También nos encontramos con el pensamiento de Adorno y Horkeimer en la dialéctica de la Ilustración tratando sobre este tema. Estos pensadores de la escuela de Frankfurt pensaban que la sociedad no puede quedar en manos de leyes necesarias de la historia ni del desarrollo del capital, pero tampoco en manos de una élite de intelectuales que conducen al pueblo ignorante ignorándolo. La tarea de los intelectuales será buscar la mayoría de edad del pueblo.
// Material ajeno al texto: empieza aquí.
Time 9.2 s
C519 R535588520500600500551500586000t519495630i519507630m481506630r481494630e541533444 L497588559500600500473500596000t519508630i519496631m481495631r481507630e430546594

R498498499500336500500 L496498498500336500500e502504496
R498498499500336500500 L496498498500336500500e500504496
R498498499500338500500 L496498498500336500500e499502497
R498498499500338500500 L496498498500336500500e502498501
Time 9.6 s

La obra está escrita desde una perspectiva pesimista, propiciada por el fracaso de la humanidad en cuanto al avance necesario para una sociedad mejor, porque la humanidad en lugar de prosperar hacia una mejora, se va hundiendo en la barbarie.
Para Adorno, además, el arte supone un problema que no termina bien de solucionar: la banalización de la cultura. El arte de masas representa para Adorno un problema muy grande, supone vender como cultura lo que no es cultura. «Es el triunfo del capital invertido. Imprimir con letras de fuego su omnipotencia, como omnipotencia de sus amos, en el corazón de todos los desposeídos en busca de empleo, constituye el sentido de todas las películas, independientemente de la trama que la dirección de producción elija en cada caso».[2]
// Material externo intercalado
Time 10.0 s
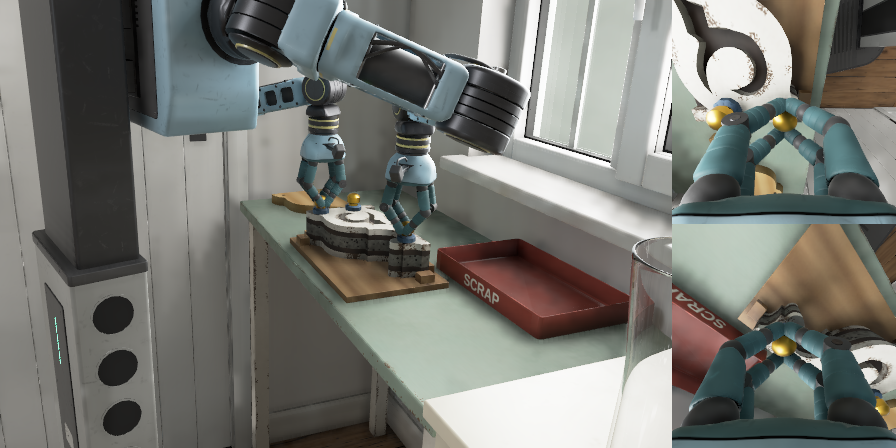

El hecho de haber construido del cine, que es un arte, una industria, hace que Adorno sienta un rechazo hacia el mismo. Habla del espectador, el consumidor del producto, como un sujeto que en el inicio no era capaz de percibir que el exterior, la calle, no era un espectáculo, una prolongación de lo que acababa de ver en la pantalla. Habla de la representación de la realidad en la gran pantalla como motivo de una confusión, como medio para creer que lo real es idéntico a lo proyectado en la pantalla. Además, con la introducción del cine sonoro esta diferencia se vuelve más remota. Por este mismo motivo el cine se vuelve un arma de dominación de la masa: si no son capaces de distinguir realidad y ficción, la ficción que se nos presente será absolutamente asimilable como verdad. El cine vuelve a la obra de arte una promesa de fundar la verdad a través de las imágenes, que resulta hipócrita para Adorno. Se transforma en un mercado destinado a una masa, y por tanto Adorno parece abogar por un arte elitista.
El problema que plantea la postura de un arte alejado de la masa por un miedo al control mediático de la misma es que termina por suponer una discriminación elitista. Si producimos un arte sólo para aquellos «elegidos», para las minorías elitistas, alejando a la masa de la posibilidad de acceder al mismo, estamos creando una discriminación y una fuente de poder. Estamos situándonos en los años 30, en pleno auge de las vanguardias, que buscan acercar el arte al público, revolucionar el mundo del arte. Nos encontramos con el dadaísmo y el futurismo. El futurismo dice que la guerra es el mayor espectáculo estético, y esto se acerca al fascismo. Estamos tan alienados que vemos hasta nuestra propia destrucción como un acto estético. Si separamos la estética de la ética/política, el fascismo se apropiará de ella para conseguir sus fines. El comunismo aboga por politizar el arte. Se encuentra, por tanto, en una dicotomía insalvable.
[1] Benjamin, Walter; La obra de arte en la época de su reproductibilidad técnica.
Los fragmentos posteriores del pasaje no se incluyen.